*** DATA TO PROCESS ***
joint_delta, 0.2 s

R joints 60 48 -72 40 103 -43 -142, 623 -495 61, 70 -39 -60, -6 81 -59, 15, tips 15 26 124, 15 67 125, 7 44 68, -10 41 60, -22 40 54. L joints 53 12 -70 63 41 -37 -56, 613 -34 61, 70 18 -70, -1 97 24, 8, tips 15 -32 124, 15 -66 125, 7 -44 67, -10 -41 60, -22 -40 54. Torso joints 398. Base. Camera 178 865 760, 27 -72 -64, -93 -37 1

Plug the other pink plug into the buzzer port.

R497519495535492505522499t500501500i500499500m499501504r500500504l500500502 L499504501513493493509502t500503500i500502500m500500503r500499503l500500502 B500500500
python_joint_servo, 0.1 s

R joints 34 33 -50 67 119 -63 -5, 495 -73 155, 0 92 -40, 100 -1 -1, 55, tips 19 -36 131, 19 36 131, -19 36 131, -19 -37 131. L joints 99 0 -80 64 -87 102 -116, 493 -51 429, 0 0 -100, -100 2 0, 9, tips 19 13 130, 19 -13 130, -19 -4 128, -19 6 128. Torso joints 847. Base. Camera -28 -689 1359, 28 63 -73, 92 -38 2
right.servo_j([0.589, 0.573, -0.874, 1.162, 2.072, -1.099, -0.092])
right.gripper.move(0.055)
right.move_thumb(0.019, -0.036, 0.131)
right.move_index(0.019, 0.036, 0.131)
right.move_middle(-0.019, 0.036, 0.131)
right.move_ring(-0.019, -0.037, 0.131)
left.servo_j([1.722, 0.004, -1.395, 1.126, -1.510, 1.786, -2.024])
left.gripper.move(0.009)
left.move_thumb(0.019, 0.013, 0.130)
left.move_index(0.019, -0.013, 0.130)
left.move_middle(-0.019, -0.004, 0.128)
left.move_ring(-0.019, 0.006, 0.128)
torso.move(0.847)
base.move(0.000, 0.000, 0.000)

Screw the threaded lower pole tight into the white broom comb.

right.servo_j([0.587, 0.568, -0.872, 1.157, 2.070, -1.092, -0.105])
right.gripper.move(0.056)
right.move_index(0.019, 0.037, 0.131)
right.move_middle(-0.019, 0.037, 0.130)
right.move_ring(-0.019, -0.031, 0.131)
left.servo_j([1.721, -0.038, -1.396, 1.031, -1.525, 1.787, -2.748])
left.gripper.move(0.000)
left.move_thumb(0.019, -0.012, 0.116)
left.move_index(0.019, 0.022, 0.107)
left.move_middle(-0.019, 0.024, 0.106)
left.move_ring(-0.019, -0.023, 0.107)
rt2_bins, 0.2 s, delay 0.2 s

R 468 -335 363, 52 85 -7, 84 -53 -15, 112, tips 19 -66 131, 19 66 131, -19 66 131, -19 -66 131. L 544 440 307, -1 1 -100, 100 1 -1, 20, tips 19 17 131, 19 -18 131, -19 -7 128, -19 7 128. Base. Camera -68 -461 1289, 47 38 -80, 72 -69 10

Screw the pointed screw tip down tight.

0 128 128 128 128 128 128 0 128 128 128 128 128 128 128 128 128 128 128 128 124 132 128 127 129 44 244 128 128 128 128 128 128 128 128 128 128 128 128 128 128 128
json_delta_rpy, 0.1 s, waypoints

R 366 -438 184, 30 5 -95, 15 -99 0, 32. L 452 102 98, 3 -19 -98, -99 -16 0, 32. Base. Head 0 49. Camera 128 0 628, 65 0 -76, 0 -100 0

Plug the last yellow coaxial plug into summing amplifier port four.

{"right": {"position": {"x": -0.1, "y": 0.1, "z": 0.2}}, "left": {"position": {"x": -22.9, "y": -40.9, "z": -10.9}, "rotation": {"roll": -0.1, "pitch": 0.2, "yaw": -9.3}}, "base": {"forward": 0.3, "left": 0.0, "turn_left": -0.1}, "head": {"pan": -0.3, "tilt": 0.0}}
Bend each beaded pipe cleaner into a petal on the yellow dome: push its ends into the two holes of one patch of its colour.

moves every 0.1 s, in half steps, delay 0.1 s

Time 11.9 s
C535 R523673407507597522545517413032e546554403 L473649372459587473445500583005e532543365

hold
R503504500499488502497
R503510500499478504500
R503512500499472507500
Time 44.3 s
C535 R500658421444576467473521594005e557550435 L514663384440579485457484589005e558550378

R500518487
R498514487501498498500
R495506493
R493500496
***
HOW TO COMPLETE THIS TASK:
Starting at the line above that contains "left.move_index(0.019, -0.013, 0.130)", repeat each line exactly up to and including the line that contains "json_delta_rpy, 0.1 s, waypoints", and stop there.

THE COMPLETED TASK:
left.move_index(0.019, -0.013, 0.130)
left.move_middle(-0.019, -0.004, 0.128)
left.move_ring(-0.019, 0.006, 0.128)
torso.move(0.847)
base.move(0.000, 0.000, 0.000)

Screw the threaded lower pole tight into the white broom comb.

right.servo_j([0.587, 0.568, -0.872, 1.157, 2.070, -1.092, -0.105])
right.gripper.move(0.056)
right.move_index(0.019, 0.037, 0.131)
right.move_middle(-0.019, 0.037, 0.130)
right.move_ring(-0.019, -0.031, 0.131)
left.servo_j([1.721, -0.038, -1.396, 1.031, -1.525, 1.787, -2.748])
left.gripper.move(0.000)
left.move_thumb(0.019, -0.012, 0.116)
left.move_index(0.019, 0.022, 0.107)
left.move_middle(-0.019, 0.024, 0.106)
left.move_ring(-0.019, -0.023, 0.107)
rt2_bins, 0.2 s, delay 0.2 s

R 468 -335 363, 52 85 -7, 84 -53 -15, 112, tips 19 -66 131, 19 66 131, -19 66 131, -19 -66 131. L 544 440 307, -1 1 -100, 100 1 -1, 20, tips 19 17 131, 19 -18 131, -19 -7 128, -19 7 128. Base. Camera -68 -461 1289, 47 38 -80, 72 -69 10

Screw the pointed screw tip down tight.

0 128 128 128 128 128 128 0 128 128 128 128 128 128 128 128 128 128 128 128 124 132 128 127 129 44 244 128 128 128 128 128 128 128 128 128 128 128 128 128 128 128
json_delta_rpy, 0.1 s, waypoints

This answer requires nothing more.